Without real aggregate end demand by consumers there is little reason for businesses to hire full-time employment. This is why we continue see temporary hiring leading the way. The secondary problem is that the jobs that are being created are lower wage jobs which continues to erode personal incomes. In order to sustain the standard of living the decline in personal incomes, as we stated in the “Consumption Dysfunction Continues”, has to be offset either by a reduction in saving rates, currently near lows at 3.8%, or from increases in consumer credit. Unfortunately, this is the game that we have seen play out before with negative consequences.

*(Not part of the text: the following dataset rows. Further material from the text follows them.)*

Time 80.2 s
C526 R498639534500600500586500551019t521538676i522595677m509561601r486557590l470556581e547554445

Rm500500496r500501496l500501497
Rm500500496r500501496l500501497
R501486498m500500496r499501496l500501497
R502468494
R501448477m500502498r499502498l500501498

The release of the consumer credit report from the Federal Reserve was the most telling when it comes to the underpinning of the economy. We stated in our report on the consumer that: “…never ‘count the consumer out.’ Individuals are very creative in finding ways to get the things they need to fulfill their lifestyle even when it is a detriment to their long term financial stability. However, there is a limit, or ‘wall,’ to the amount of the economy that the consumer can support on their own. This is why it is important to keep month to month variations in context with longer term historical trends. Personal consumption is ultimately a function of the income available from which that spending is derived. As such, the current decline in the growth rate of incomes, without the tailwind of easy credit, poses a much greater threat to the current level of anemic economic growth than we have seen in past cycles.”
While the media continues to look at one economic report to the next I urge you to look at the “forest” of reports. The sustainability of the current economic environment is very questionable and is extremely susceptible to external shocks. The recent elections in France do not bode well for a resolution in Europe which is in desperate need of finding “cohesion” in the next 12 to 18 months to tackle the reforms needed in the Eurozone. The recession that is currently taking hold in the Eurozone also has negative implications to the domestic economy and, like a patient just recovering from extensive surgery, the U.S. “immune” system is not strong enough to fend off a contagion from Europe.
This is why Ben Bernanke, along with the Federal Reserve, continue to reiterate an accommodative monetary policy stance. While these short term fixes may keep the economy from slipping into a recession in the short term – the long term consequences may be far more damning to the living standards of average Americans.